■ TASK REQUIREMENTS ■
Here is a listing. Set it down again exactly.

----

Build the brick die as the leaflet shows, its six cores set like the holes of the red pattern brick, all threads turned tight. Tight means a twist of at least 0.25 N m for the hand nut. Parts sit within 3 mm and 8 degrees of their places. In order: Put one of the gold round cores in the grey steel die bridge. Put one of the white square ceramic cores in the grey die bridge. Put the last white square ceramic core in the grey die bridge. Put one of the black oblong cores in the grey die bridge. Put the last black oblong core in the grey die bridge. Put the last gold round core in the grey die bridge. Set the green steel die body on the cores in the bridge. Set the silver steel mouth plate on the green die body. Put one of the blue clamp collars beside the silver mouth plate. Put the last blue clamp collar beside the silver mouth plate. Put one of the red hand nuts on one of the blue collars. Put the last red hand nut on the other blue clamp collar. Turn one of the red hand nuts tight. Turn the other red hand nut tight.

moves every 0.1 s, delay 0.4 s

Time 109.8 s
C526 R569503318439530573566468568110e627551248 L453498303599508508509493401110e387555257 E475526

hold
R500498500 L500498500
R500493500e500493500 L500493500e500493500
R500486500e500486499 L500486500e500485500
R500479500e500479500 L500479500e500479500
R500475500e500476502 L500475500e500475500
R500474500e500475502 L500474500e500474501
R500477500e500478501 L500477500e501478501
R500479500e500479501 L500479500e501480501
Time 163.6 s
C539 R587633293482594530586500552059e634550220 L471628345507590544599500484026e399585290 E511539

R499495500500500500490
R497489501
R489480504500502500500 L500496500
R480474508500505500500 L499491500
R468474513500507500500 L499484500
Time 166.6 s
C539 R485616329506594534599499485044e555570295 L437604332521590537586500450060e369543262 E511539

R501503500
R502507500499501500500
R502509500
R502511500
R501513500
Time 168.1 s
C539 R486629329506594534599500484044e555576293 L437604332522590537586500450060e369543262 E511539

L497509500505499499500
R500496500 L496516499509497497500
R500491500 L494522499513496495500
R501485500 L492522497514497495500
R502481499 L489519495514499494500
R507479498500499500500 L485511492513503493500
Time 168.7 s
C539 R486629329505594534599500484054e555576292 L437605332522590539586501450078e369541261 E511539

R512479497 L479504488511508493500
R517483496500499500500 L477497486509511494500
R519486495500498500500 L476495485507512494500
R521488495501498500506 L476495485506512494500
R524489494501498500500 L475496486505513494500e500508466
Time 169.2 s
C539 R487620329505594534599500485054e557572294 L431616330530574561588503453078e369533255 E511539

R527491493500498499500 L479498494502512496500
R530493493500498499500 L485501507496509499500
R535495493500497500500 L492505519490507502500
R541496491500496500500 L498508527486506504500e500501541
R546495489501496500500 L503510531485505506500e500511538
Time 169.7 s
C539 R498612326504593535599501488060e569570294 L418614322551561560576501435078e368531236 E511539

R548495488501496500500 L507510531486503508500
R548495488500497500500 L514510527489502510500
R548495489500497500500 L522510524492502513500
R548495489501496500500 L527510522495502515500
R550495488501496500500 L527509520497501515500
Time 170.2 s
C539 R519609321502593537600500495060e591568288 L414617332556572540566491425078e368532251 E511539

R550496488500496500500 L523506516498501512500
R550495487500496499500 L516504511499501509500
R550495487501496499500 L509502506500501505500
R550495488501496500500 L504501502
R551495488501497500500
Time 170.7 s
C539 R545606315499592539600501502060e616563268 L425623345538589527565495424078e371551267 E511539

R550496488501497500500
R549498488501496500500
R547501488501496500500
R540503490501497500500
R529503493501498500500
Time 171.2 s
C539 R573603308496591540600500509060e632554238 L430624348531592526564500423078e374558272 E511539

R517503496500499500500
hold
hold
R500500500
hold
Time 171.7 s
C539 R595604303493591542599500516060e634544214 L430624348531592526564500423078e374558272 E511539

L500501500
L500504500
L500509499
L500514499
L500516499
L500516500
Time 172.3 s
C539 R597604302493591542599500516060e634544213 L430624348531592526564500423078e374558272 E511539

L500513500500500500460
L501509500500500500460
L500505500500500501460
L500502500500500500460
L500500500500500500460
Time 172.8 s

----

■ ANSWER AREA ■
Build the brick die as the leaflet shows, its six cores set like the holes of the red pattern brick, all threads turned tight. Tight means a twist of at least 0.25 N m for the hand nut. Parts sit within 3 mm and 8 degrees of their places. In order: Put one of the gold round cores in the grey steel die bridge. Put one of the white square ceramic cores in the grey die bridge. Put the last white square ceramic core in the grey die bridge. Put one of the black oblong cores in the grey die bridge. Put the last black oblong core in the grey die bridge. Put the last gold round core in the grey die bridge. Set the green steel die body on the cores in the bridge. Set the silver steel mouth plate on the green die body. Put one of the blue clamp collars beside the silver mouth plate. Put the last blue clamp collar beside the silver mouth plate. Put one of the red hand nuts on one of the blue collars. Put the last red hand nut on the other blue clamp collar. Turn one of the red hand nuts tight. Turn the other red hand nut tight.

moves every 0.1 s, delay 0.4 s

Time 109.8 s
C526 R569503318439530573566468568110e627551248 L453498303599508508509493401110e387555257 E475526

hold
R500498500 L500498500
R500493500e500493500 L500493500e500493500
R500486500e500486499 L500486500e500485500
R500479500e500479500 L500479500e500479500
R500475500e500476502 L500475500e500475500
R500474500e500475502 L500474500e500474501
R500477500e500478501 L500477500e501478501
R500479500e500479501 L500479500e501480501
Time 163.6 s
C539 R587633293482594530586500552059e634550220 L471628345507590544599500484026e399585290 E511539

R499495500500500500490
R497489501
R489480504500502500500 L500496500
R480474508500505500500 L499491500
R468474513500507500500 L499484500
Time 166.6 s
C539 R485616329506594534599499485044e555570295 L437604332521590537586500450060e369543262 E511539

R501503500
R502507500499501500500
R502509500
R502511500
R501513500
Time 168.1 s
C539 R486629329506594534599500484044e555576293 L437604332522590537586500450060e369543262 E511539

L497509500505499499500
R500496500 L496516499509497497500
R500491500 L494522499513496495500
R501485500 L492522497514497495500
R502481499 L489519495514499494500
R507479498500499500500 L485511492513503493500
Time 168.7 s
C539 R486629329505594534599500484054e555576292 L437605332522590539586501450078e369541261 E511539

R512479497 L479504488511508493500
R517483496500499500500 L477497486509511494500
R519486495500498500500 L476495485507512494500
R521488495501498500506 L476495485506512494500
R524489494501498500500 L475496486505513494500e500508466
Time 169.2 s
C539 R487620329505594534599500485054e557572294 L431616330530574561588503453078e369533255 E511539

R527491493500498499500 L479498494502512496500
R530493493500498499500 L485501507496509499500
R535495493500497500500 L492505519490507502500
R541496491500496500500 L498508527486506504500e500501541
R546495489501496500500 L503510531485505506500e500511538
Time 169.7 s
C539 R498612326504593535599501488060e569570294 L418614322551561560576501435078e368531236 E511539

R548495488501496500500 L507510531486503508500
R548495488500497500500 L514510527489502510500
R548495489500497500500 L522510524492502513500
R548495489501496500500 L527510522495502515500
R550495488501496500500 L527509520497501515500
Time 170.2 s
C539 R519609321502593537600500495060e591568288 L414617332556572540566491425078e368532251 E511539

R550496488500496500500 L523506516498501512500
R550495487500496499500 L516504511499501509500
R550495487501496499500 L509502506500501505500
R550495488501496500500 L504501502
R551495488501497500500
Time 170.7 s
C539 R545606315499592539600501502060e616563268 L425623345538589527565495424078e371551267 E511539

R550496488501497500500
R549498488501496500500
R547501488501496500500
R540503490501497500500
R529503493501498500500
Time 171.2 s
C539 R573603308496591540600500509060e632554238 L430624348531592526564500423078e374558272 E511539

R517503496500499500500
hold
hold
R500500500
hold
Time 171.7 s
C539 R595604303493591542599500516060e634544214 L430624348531592526564500423078e374558272 E511539

L500501500
L500504500
L500509499
L500514499
L500516499
L500516500
Time 172.3 s
C539 R597604302493591542599500516060e634544213 L430624348531592526564500423078e374558272 E511539

L500513500500500500460
L501509500500500500460
L500505500500500501460
L500502500500500500460
L500500500500500500460
Time 172.8 s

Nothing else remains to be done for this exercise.